По глазам Даши было видно, что она что-то пытается вспомнить.

– Давай... – недоверчиво улыбнулся Лихоносов. – У Николая Доризо есть строчки "Ты обмани меня, но так, чтоб не заметил я обмана". Я всю жизнь хотел, чтобы мои женщины меня обманывали. Но они не удосуживались.

– Не стану я тебя обманывать. Я просто все выдумаю, как Пушкин выдумал "Евгения Онегина".

– Женские выдумки сильно отличаются от реального мира... Да что говорить, давай посмотрим, что у нас выйдет. Ты о чем думаешь?

– О, Господи! – вмиг побледнела Даша.

– Что с тобой? – испугался Лихоносов.

– Я вспомнила!

– Что ты вспомнила? Говори!

– Этот человек... Который хотел меня задавить у дома... Мне тогда показалось, что он кого-то напоминает... Какого-то артиста. И вот, вспомнила...
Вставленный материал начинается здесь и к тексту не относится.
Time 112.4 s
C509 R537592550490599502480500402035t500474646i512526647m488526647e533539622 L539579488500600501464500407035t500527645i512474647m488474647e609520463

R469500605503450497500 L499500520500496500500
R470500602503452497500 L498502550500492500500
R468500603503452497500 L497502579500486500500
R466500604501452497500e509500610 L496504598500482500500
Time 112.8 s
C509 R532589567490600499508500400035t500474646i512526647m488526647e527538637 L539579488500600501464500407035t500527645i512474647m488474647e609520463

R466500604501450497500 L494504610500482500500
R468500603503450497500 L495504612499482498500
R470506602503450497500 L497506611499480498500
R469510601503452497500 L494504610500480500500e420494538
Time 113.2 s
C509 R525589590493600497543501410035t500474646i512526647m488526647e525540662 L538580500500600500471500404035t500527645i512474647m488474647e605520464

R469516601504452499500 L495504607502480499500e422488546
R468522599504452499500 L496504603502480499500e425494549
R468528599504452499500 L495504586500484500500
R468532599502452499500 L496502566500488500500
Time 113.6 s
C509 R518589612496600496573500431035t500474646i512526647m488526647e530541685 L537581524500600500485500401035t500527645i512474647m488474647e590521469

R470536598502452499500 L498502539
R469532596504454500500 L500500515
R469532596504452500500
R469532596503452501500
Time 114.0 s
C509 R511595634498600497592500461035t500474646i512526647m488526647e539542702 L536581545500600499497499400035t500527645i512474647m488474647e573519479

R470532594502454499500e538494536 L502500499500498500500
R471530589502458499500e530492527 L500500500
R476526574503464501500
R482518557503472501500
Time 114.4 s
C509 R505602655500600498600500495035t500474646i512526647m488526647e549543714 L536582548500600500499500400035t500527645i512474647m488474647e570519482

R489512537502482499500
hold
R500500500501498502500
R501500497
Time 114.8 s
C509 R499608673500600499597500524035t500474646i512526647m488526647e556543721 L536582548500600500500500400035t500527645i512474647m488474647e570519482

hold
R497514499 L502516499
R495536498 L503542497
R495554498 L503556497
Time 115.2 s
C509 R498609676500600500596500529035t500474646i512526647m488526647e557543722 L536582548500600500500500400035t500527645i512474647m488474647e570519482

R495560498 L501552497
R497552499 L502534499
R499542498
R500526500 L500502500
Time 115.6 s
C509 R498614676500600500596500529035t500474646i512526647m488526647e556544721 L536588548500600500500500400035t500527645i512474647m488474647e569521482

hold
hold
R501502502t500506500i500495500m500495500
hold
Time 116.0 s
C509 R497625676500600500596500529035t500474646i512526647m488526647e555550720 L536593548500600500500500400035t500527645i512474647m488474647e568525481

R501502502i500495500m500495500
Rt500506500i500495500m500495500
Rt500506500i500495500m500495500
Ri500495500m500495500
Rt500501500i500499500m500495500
– И побледнела из-за этого?

– Да... из-за этого. Этот человек был похож на того типа, который охотился за... ну, за этими борцами из твоей "Матрицы"... Я помню, он еще очки снял, перед тем, как прибавить скорость. Точно такие же, кстати, очки как в кино.

– Какая чушь!

– Конечно, чушь... Но очень уж был похож...

62. Причем здесь Чингисхан?

На следующий день – было 17 июля, Даша впервые за две недели прошлась по дому. Увидев развороченную Козловым кухонную стену (Хирург не удосужился ее починить), она вплеснула руками:

– Да что же это такое! Это же не дом, а свинарник!

Женщина, осознав, что Хирург никуда от нее не уйдет, потихоньку становилась сама собой.

Хирург, смеясь, увел ее в комнату, усадил в кресло.

– Ты что смеешься?

– Да Чингисхана вспомнил. Он, как и ты любил порядок.

– Причем здесь Чингисхан?

– Однажды в сражении этого великого полководца ранила отравленная стрела. Человек притащил его в шатер, вынул стрелу и стал отсасывать кровь из раны. Очнувшись через некоторое время, Чингисхан поднялся, пошатываясь, на ноги и увидел, что ковер вокруг него густо оплеван кровавой слюной. И брезгливо выцедил человеку: "Грязная свинья! Пошел вон! Ты осквернил мое жилище!" Но человек не смог уйти, он упал, мертвый от яда. И великий полководец пнул его в сердцах ногой, и приказал вынести с глаз долой.

Даша поняла, что Хирург изложил ей один из вариантов их совместного будущего. Но, будучи женщиной, она не стала "грузиться", а по особенному улыбнулась.

63. Будет из чего выбирать.

Еще через неделю Хирург начал готовиться к операции. Он не хотел с ней спешить, видимо, в глубине души считал, что все женщины – "чингисханы". Но как-то поздним вечером, спустя час после истечения моратория на определенный род отношений, Даша попросила его назначить долгожданный ею день, и ему пришлось согласиться.

Лето прощалось с июлем, стояла густая жара, и потому ногу пилили ночью. Операция прошла удивительно буднично и закончилась под утро. Правой стороной лица Хирург занялся в конце августа. С ним тоже не было никаких проблем, хотя Даша поначалу опасалась, что она может получиться не вполне похожей на левую. Но хирург, принимаясь за нос, ее успокоил.

– Если получится непохоже, то тебе будет из чего выбирать, – сказал он, хитро улыбаясь.

– Ты что имеешь в виду? – испугалась Даша.

– Ну, если тебе понравится правая сторона, то левую под нее подгоним, и наоборот. А вообще ты особо не беспокойся – для себя ведь делаю.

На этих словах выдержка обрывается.